Note that GSAS-II requires fullrmc v5.0+, which is distributed as separate Python executable for 64-bit versions of Windows, Mac and Linux with Intel-compatible processors (or the Rosetta emulator on Apple Silicon). There is an older version of fullrmc (v4.x) available as open source in GitHub, but it is not compatible with the scripts GSAS-II creates. The latest versions of fullrmc, along with a complete GUI for all fullrmc features, is available for cloud computing via fullrmc.com. This cloud version also provides proprietary features such as machine learning.

For information on installing access to fullrmc within GSAS-II, see the “Installing fullrmc”  section of the fullrmc SF₆ tutorial.

Background on PDF collection: Ni

During the 2023-2 run cycle, X-ray diffraction and the corresponding pair distribution function data were collected using a Ni-standard at beamline 28-ID-1 located at NSLS-II on the campus of Brookhaven National Laboratory (BNL). These data served as calibration runs for that set of general user experiments that were conducting by W. Adam Phelan (LANL), Matthew S. Cook (LANL), and David C. Arellano (LANL), and Milinda Abeykoon (BNL).

1. Reverse Monte Carlo Simulation of Ni with Bond Constraints

Step 1.1. Import Phase

Start GSAS-II. Use the Import/Phase/from CIF file menu item to read the phase information for Ni into the current GSAS-II project from file Ni.cif.

[Alternatively, create a new phase with Space Group Fm-3m. While GSAS-II will accept the space group without inclusion of spaces, the correct input would separate the symmetry axes with spaces (F m-3 m). Enter the one lattice parameter, a=3.5239 and add the one atom position: There is one Ni atom at 0,0,0.]

Name the phase Ni and save the project as Ni.

Step 1.2. Setup fullrmc

Select the “Ni” phase tree item, if not already selected; then select the RMC tab.
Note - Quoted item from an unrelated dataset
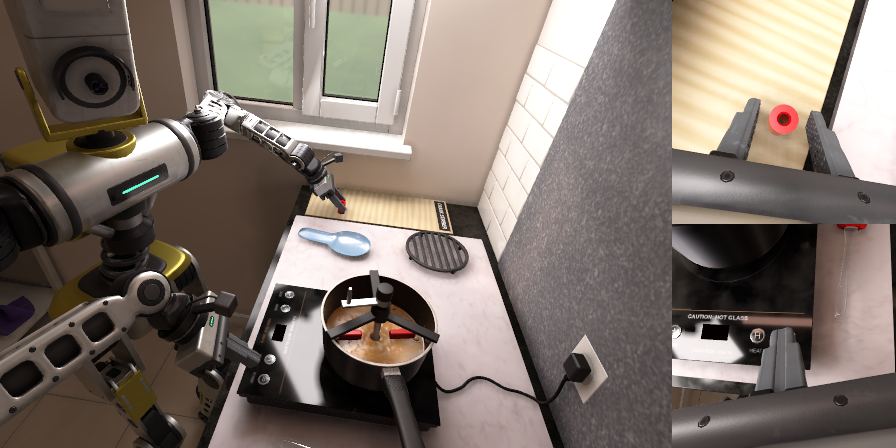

On this window, select fullrmc.

Here we will perform this fit with a quite small superlattice (so that this fit finishes in minutes rather than the hours/days needed for a better model) and likewise with a relatively small number of steps. We will also use hard constraints on the Ni-Ni bond lengths to prevent fullrmc from completely disordering the structure in an attempt to find a high-entropy solution that may not capture the true local structure of Ni. We will only provide the G(r) input to fit against. To begin, provide the following inputs to the application menus:

·      Use a 5x5x5 supercell by setting the three lattice multipliers to 5.
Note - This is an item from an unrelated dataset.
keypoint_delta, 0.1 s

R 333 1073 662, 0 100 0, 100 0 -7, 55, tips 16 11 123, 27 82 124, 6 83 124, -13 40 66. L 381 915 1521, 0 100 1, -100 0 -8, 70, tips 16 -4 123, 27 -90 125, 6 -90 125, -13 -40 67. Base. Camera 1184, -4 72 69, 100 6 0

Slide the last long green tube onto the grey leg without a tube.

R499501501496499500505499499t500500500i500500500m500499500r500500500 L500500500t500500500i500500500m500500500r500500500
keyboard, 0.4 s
·      Run 100 cycles of 5,000 steps (500,000 steps total). Note that after each cycle, statistics on state of the model are saved for plotting.

·      Select to ignore any previous fullrmc runs for this project by selecting the “Restart fullrmc” option (this has no effect for the first fullrmc run for a project).

·      Create distance constraints to place hard limits on the maximum and minimum Ni-Ni distances:

o   In the first and only column labeled “Ni-Ni” set the “min” and “to” values to 2.3 & 2.7

·      Load the PDF file:

o   Use the Xray real space, G(r): “Select” button to read the “Ni_calib_qmax_25.gr” file.

o   Since this is a “PDFfit”-type G(r) as used in PDFfit programs, the file type field can be left as the default choice, G(r)-PDFFIT.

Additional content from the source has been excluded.